Observability Solution

A production-ready observability stack using Prometheus, Grafana, Blackbox Exporter, and Alertmanager. Monitor HTTP/HTTPS endpoints, track SSL certificate expiration, and receive alerts when services go down. Includes a demo FastAPI application for testing, or use just the monitoring components in your own projects.

GitHub Build and Test

⭐ If you find this project useful, please consider giving it a star!
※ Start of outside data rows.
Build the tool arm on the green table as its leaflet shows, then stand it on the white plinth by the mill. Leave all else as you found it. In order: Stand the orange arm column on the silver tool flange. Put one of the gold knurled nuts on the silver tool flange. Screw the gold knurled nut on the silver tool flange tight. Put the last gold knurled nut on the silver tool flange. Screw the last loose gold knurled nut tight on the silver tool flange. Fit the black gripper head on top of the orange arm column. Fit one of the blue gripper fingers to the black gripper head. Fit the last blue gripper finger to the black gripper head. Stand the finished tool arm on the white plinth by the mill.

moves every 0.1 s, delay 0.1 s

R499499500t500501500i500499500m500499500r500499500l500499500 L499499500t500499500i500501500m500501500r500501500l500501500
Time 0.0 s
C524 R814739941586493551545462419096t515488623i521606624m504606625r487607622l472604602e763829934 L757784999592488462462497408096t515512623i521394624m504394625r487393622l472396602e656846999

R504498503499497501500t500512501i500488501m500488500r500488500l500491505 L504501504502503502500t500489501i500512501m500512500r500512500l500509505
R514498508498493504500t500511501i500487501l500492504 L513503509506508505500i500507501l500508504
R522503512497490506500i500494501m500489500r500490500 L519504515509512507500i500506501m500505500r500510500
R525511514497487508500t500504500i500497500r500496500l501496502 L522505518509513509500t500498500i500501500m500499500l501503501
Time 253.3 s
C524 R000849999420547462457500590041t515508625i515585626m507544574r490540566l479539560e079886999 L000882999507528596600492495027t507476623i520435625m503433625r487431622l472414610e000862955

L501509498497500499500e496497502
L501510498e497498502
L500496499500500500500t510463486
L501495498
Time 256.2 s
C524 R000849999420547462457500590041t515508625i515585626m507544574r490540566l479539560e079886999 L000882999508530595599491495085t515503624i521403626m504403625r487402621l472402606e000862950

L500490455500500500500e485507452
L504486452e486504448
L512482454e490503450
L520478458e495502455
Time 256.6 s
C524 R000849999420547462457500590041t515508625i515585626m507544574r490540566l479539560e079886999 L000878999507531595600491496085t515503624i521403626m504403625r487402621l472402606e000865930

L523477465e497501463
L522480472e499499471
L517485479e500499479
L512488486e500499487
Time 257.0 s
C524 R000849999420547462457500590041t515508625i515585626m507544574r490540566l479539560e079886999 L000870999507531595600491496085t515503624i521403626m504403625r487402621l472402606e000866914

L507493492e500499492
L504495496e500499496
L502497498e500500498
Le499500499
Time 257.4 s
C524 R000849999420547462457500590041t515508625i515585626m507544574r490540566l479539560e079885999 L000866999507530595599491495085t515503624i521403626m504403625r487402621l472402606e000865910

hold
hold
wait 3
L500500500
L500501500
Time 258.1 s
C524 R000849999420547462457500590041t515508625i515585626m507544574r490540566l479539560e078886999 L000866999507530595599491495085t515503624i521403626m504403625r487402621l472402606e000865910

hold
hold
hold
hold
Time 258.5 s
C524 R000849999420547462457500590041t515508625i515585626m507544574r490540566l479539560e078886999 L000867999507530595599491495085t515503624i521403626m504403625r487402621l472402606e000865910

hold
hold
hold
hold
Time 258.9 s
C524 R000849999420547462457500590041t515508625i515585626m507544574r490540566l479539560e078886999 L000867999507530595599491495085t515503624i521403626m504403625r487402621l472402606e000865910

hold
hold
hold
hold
It helps others discover it and motivates further development.

Table of Contents

Project Structure

observability/
├── .github/
│   ├── CODEOWNERS                  # Code review assignments
│   └── workflows/
│       └── build-and-test.yml      # CI/CD pipeline
├── docker-compose.yml              # Orchestrates all services
├── scripts/
│   └── generate-dashboard.sh       # Auto-generates Grafana dashboards
├── observability-solution/         # Monitoring & observability configs
│   ├── prometheus.yml              # Prometheus configuration
│   ├── alertmanager.yml            # Alertmanager configuration
│   ├── blackbox.yml                # Blackbox Exporter configuration
│   ├── rules/
│   │   └── alerts.yml              # Prometheus alerting rules
│   └── grafana/
│       └── provisioning/
│           ├── datasources/        # Auto-configured datasources
│           │   └── prometheus-data-source.yml
│           └── dashboards/         # Dashboard definitions
│               ├── default.yml     # Dashboard provider config
│               └── blackbox.json   # Endpoint monitoring dashboard
└── observability-test-app/         # Test application to monitor
    ├── Dockerfile                  # Multi-stage build (CIS/OWASP compliant)
    ├── pyproject.toml              # Python dependencies
    ├── main.py                     # FastAPI application
    ├── utils.py                    # Utility functions
    ├── api/                        # API endpoints (v1, v2)
    │   ├── __init__.py
    │   ├── deps.py
    │   ├── api_v1/
    │   │   └── endpoints/
    │   └── api_v2/
    │       └── endpoints/
    └── core/                       # Core configuration
        ├── __init__.py
        ├── config.py
        └── logging_setup.json

Usage

Option 1: Test Run with Demo Application

Use this option to test the complete observability solution with the included demo app.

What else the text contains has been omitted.